Lu Jian menghela napas. Memang, kalau waktu itu Lu Feng tertangkap di pabrik bubur, pasti semuanya terbongkar, Dewan Tetua pun tak akan membela dirinya. Keputusan Lu Feng untuk melarikan diri justru memberinya kesempatan untuk mengatur segala sesuatunya. Ia pun berkata lirih, "Para manajer itu sudah menanggung semua dosa, dan memilih bunuh diri."

"Jadi aku boleh kembali?!" Lu Feng berseri-seri.

"Tidak mungkin!" Lu Jian mematahkan harapannya, "Kalau kau kembali sekarang, sama saja masuk ke mulut harimau, tak ada yang bisa melindungimu!"

"Aku akan menurut, asalkan tak menghalangi keikutsertaanku dalam lomba tahun depan..."

"Jangan bermimpi!" Mendengar itu, Lu Jian tambah murka, "Lu Yi sudah mengumumkan, kau dikeluarkan!"

"Apa?!" Lu Feng terpaku, menangis pilu, "Itu tak adil, aku sudah dua puluh tiga tahun, tahun depan aku sudah lewat usia!"

"Cukup!" Lu Jian menatapnya dengan dendam. Demi mengusahakan agar Lu Feng mendapat peringkat tinggi, ia telah berusaha keras bertahun-tahun, menunggu dua periode penuh hingga akhirnya bisa memasukkan nama Lu Feng dalam empat besar. Kini, semua usahanya selama enam tujuh tahun hancur, Lu Feng pun tak punya harapan lagi naik lewat jalur resmi.

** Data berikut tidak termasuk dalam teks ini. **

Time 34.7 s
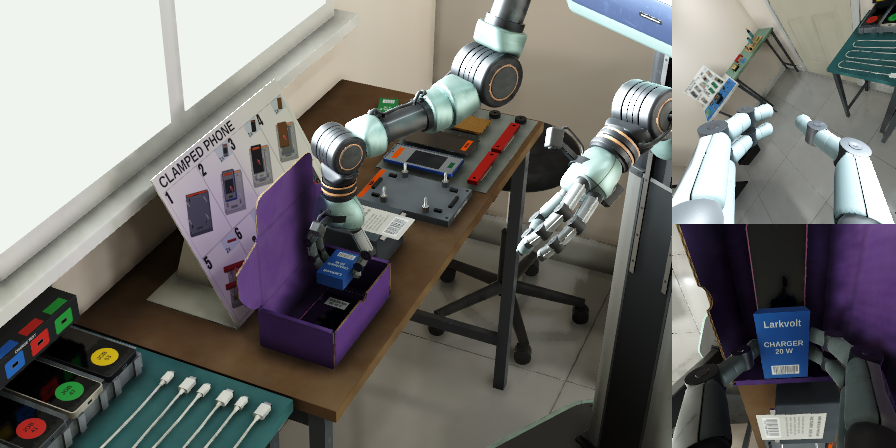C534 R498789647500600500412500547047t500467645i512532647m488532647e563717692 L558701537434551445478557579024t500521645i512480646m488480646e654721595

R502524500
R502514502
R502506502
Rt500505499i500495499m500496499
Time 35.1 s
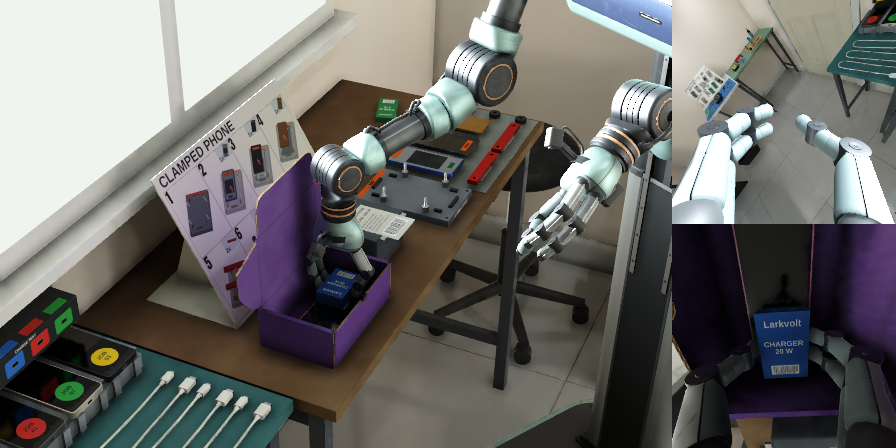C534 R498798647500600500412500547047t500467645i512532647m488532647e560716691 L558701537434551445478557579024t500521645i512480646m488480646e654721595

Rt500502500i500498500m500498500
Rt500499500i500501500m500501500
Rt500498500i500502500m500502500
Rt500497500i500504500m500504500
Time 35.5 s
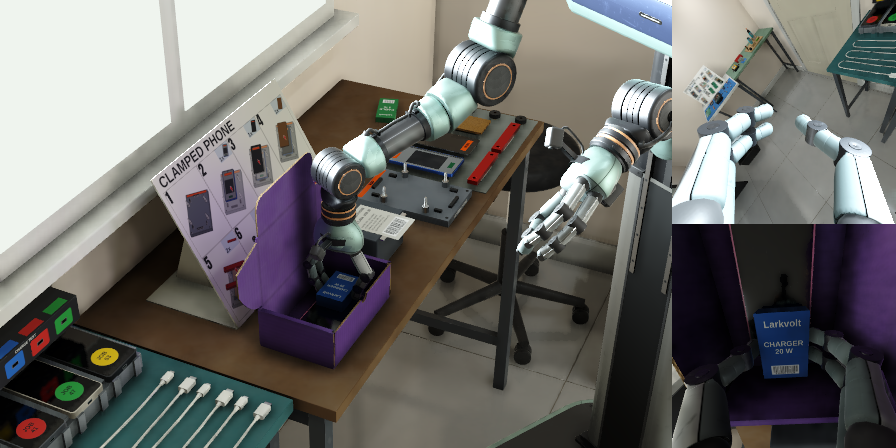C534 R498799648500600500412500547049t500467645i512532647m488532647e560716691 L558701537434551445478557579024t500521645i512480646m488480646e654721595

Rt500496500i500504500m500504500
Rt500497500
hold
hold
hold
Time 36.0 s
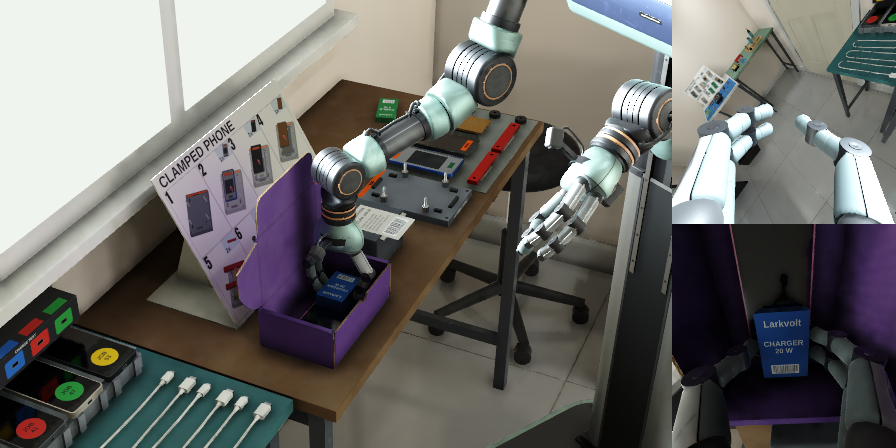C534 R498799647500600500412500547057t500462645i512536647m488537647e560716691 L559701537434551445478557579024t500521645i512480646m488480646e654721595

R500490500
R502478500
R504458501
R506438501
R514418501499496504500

Lu Feng terdiam, namun semakin lama ia semakin sedih, air mata jatuh membasahi pipi.

"Jangan menangis lagi!" bentak Lu Jian, sambil mengibaskan tangan, "Bukan hanya jalur resmi yang bisa membuatmu sukses. Dua tahun lagi saat ayahmu jadi kepala klan, kau tetap bisa berjaya!"

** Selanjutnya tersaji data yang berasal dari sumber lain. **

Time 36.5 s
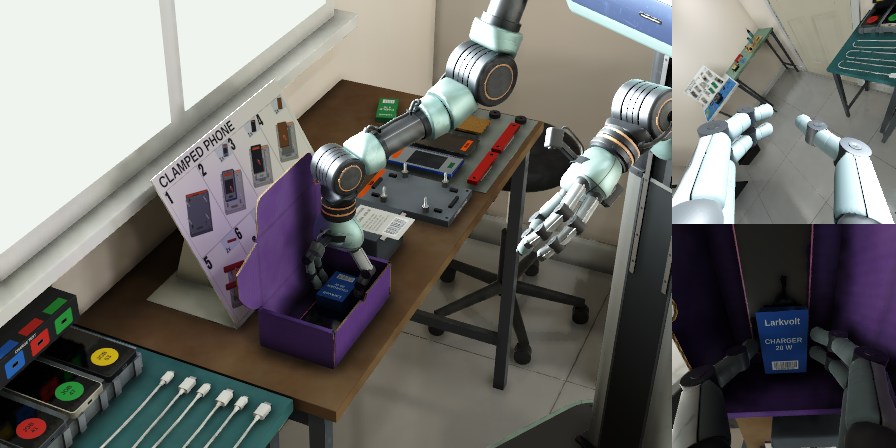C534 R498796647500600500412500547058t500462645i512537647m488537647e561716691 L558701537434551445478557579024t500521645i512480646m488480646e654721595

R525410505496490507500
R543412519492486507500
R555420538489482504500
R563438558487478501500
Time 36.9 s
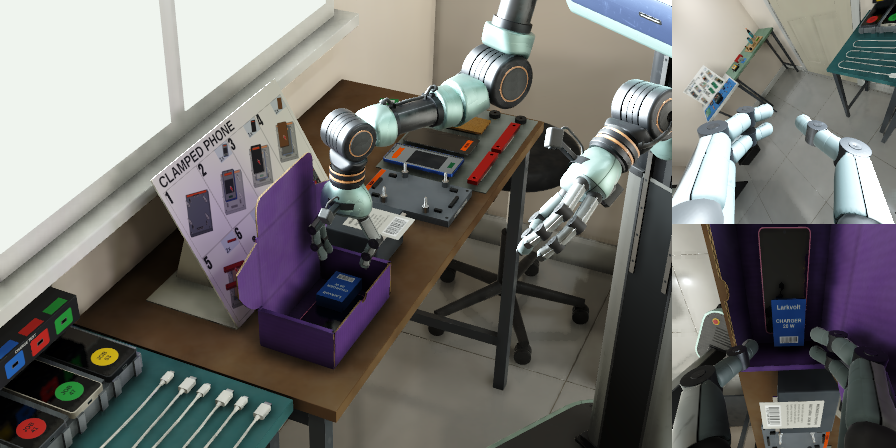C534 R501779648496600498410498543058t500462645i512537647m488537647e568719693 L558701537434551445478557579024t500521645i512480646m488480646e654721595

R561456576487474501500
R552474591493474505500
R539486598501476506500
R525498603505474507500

"Itu bukan jalur benar..." Lu Feng tetap menangis.

"Jangan serakah, bisa lolos dari masalah ini saja sudah untung! Aku akan suruh Zhang menyiapkan identitas baru untukmu, kau pergi bersembunyi di luar kota setahun dua tahun, gunakan waktu itu untuk merenung!"

"Ayah, aku tidak mau meninggalkan Luojing, tidak mau jauh dari ayah dan ibu..." Lu Feng kembali memeluk kaki Lu Jian dan menangis keras.

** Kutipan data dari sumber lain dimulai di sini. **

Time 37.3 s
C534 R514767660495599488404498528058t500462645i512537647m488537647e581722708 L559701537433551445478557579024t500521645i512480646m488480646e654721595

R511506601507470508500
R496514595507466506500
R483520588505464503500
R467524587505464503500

"Pergi!" Lu Jian menendangnya sekali lagi.

Tak lama, Kepala Pelayan Zhang masuk dan menuntun Lu Feng yang sudah basah air mata ke sebuah paviliun kecil. Setelah menempatkan Lu Feng, ia berbisik menasihati, "Tuan muda, masalah yang kau sebabkan kali ini sangat besar. Meski Tuan sudah berusaha menolongmu, itu butuh waktu. Bersabarlah dan tinggallah di sini, setelah segalanya siap, aku akan mengantarmu keluar kota. Tak sampai dua tahun, aku pasti menjemputmu kembali."

Lu Feng tidak menjawab, hanya menenggelamkan kepala di bantal. Kepala Pelayan Zhang pun keluar dengan hormat.

Tak lama setelah Kepala Pelayan Zhang keluar, pembantu Lu Feng, Hu San, masuk dengan langkah hati-hati. Ia ikut kabur bersama Lu Feng, juga yang menyarankan agar Lu Feng kembali meminta bantuan Lu Jian.

"Tuan muda, ini sudah cukup baik..." Hu San sudah mendengar apa yang dikatakan Kepala Pelayan Zhang, dan tahu mereka harus meninggalkan ibu kota. "Kita nikmati saja hidup di luar kota setahun, bukankah kau selalu ingin melihat dunia luar?"

"Itu pun seharusnya aku yang memilih, bukan diusir seperti anjing kalah perang!" Lu Feng duduk tegak, wajahnya penuh dendam, "Lagi pula, aku tak bisa pergi begitu saja! Selama Lu Xin masih hidup bahagia di kota, aku tak akan tenang!"

"Tuan muda, dia itu seorang guru besar..." Hu San ketakutan. Bayangan hari itu di Gunung Funiu masih membuatnya gentar.

"Memang dia guru besar, tapi istri dan anaknya bukan! Tak mungkin dia selalu bisa menjaga mereka!" Lu Feng berkata dingin, "Kali ini aku tak akan menculik, langsung saja membunuh!"

"Tapi kita sudah tak punya orang lagi..." Hu San tersenyum pahit, "Orang-orang Tuan pasti tak mau membantu."

"Masih ada pembunuh bayaran di dunia ini," suara Lu Feng pelan dan dingin, "Pergi cari Serikat Kera Putih, aku bayar dua kali lipat harga, untuk kepala istri dan anaknya!"